Orthogonal Lemma023597 Let \(\{\mathbf{f}_{1}, \mathbf{f}_{2}, \dots , \mathbf{f}_{m}\}\) be an orthogonal set in \(\mathbb{R}^n\). Given \(\mathbf{x}\) in \(\mathbb{R}^n\), write
\[\mathbf{f}_{m+1} = \mathbf{x} - \frac{\mathbf{x}\bullet \mathbf{f}_{1}}{\| \mathbf{f}_{1} \|^2}\mathbf{f}_{1} - \frac{\mathbf{x}\bullet \mathbf{f}_{2}}{\| \mathbf{f}_{2} \|^2}\mathbf{f}_{2} - \dots - \frac{\mathbf{x}\bullet \mathbf{f}_{m}}{\| \mathbf{f}_{m} \|^2}\mathbf{f}_{m} \nonumber \]
Then:
- \(\mathbf{f}_{m+1}\bullet \mathbf{f}_{k} = 0\) for \(k = 1, 2, \dots , m\).
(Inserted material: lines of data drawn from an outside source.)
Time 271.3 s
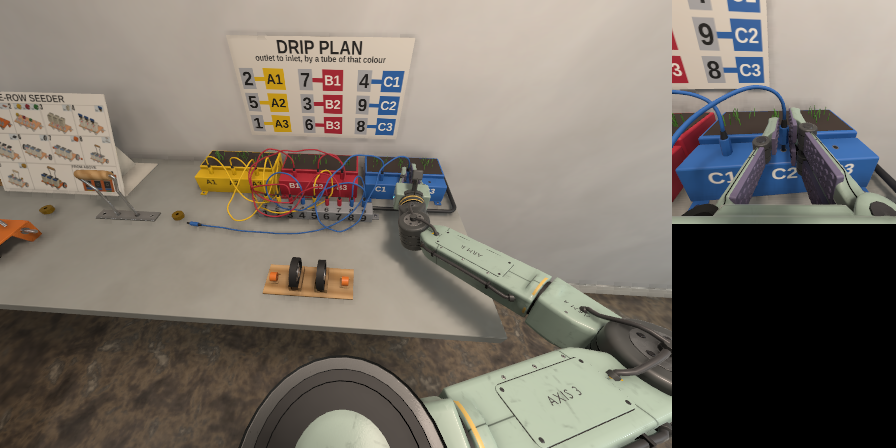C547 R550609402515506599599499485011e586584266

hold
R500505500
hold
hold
- If \(\mathbf{x}\) is not in \(span \;\{\mathbf{f}_{1}, \dots , \mathbf{f}_{m}\}\), then \(\mathbf{f}_{m+1} \neq \mathbf{0}\) and \(\{\mathbf{f}_{1}, \dots , \mathbf{f}_{m}, \mathbf{f}_{m+1}\}\) is an orthogonal set.
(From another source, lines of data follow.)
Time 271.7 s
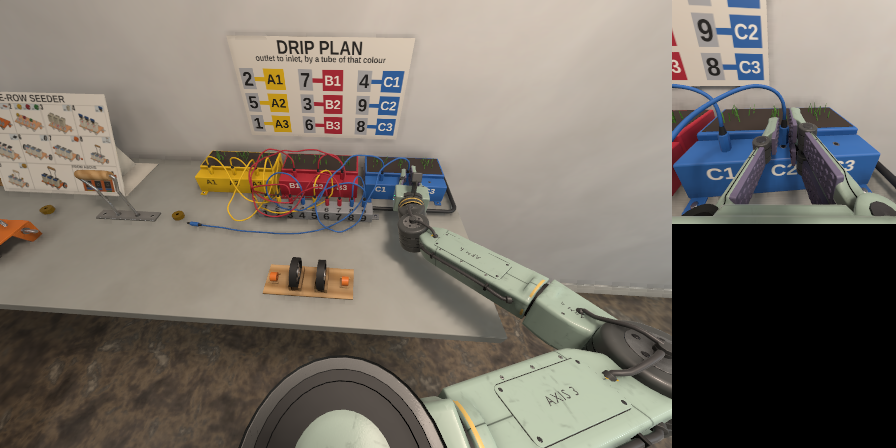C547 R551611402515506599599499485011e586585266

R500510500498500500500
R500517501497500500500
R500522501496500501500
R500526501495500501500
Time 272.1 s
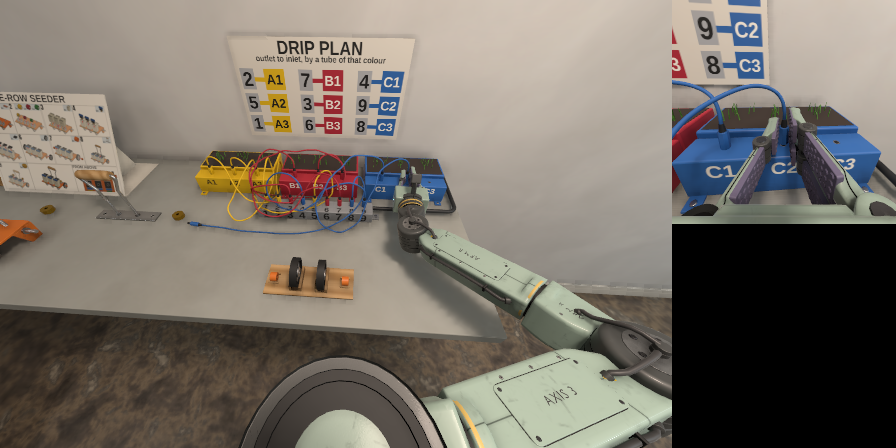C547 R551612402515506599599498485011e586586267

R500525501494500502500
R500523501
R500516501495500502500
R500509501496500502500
For convenience, write \(t_{i} = (\mathbf{x}\bullet \mathbf{f}_{i}) / \|\mathbf{f}_{i}\|^{2}\) for each \(i\). Given \(1 \leq k \leq m\):
\[\begin{aligned} \mathbf{f}_{m+1}\bullet \mathbf{f}_{k} &= (\mathbf{x} - t_{1}\mathbf{f}_{1} - \dots -t_{k}\mathbf{f}_{k} - \dots -t_{m}\mathbf{f}_{m})\bullet \mathbf{f}_{k} \\ &= \mathbf{x}\bullet \mathbf{f}_{k} - t_{1}(\mathbf{f}_{1}\bullet \mathbf{f}_{k}) - \dots -t_{k}(\mathbf{f}_{k}\bullet \mathbf{f}_{k}) - \dots -t_{m}(\mathbf{f}_{m}\bullet \mathbf{f}_{k}) \\ &= \mathbf{x}\bullet \mathbf{f}_{k} - t_{k} \| \mathbf{f}_{k} \|^2 \\ &= 0 \end{aligned} \nonumber \]
This proves (1), and (2) follows because \(\mathbf{f}_{m + 1} \neq \mathbf{0}\) if \(\mathbf{x}\) is not in \(span \;\{\mathbf{f}_{1}, \dots , \mathbf{f}_{m}\}\).
The orthogonal lemma has three important consequences for \(\mathbb{R}^n\). The first is an extension for orthogonal sets of the fundamental fact that any independent set is part of a basis (Theorem [thm:019430]).
023635 Let \(U\) be a subspace of \(\mathbb{R}^n\).
- Every orthogonal subset \(\{\mathbf{f}_{1}, \dots , \mathbf{f}_{m}\}\) in \(U\) is a subset of an orthogonal basis of \(U\).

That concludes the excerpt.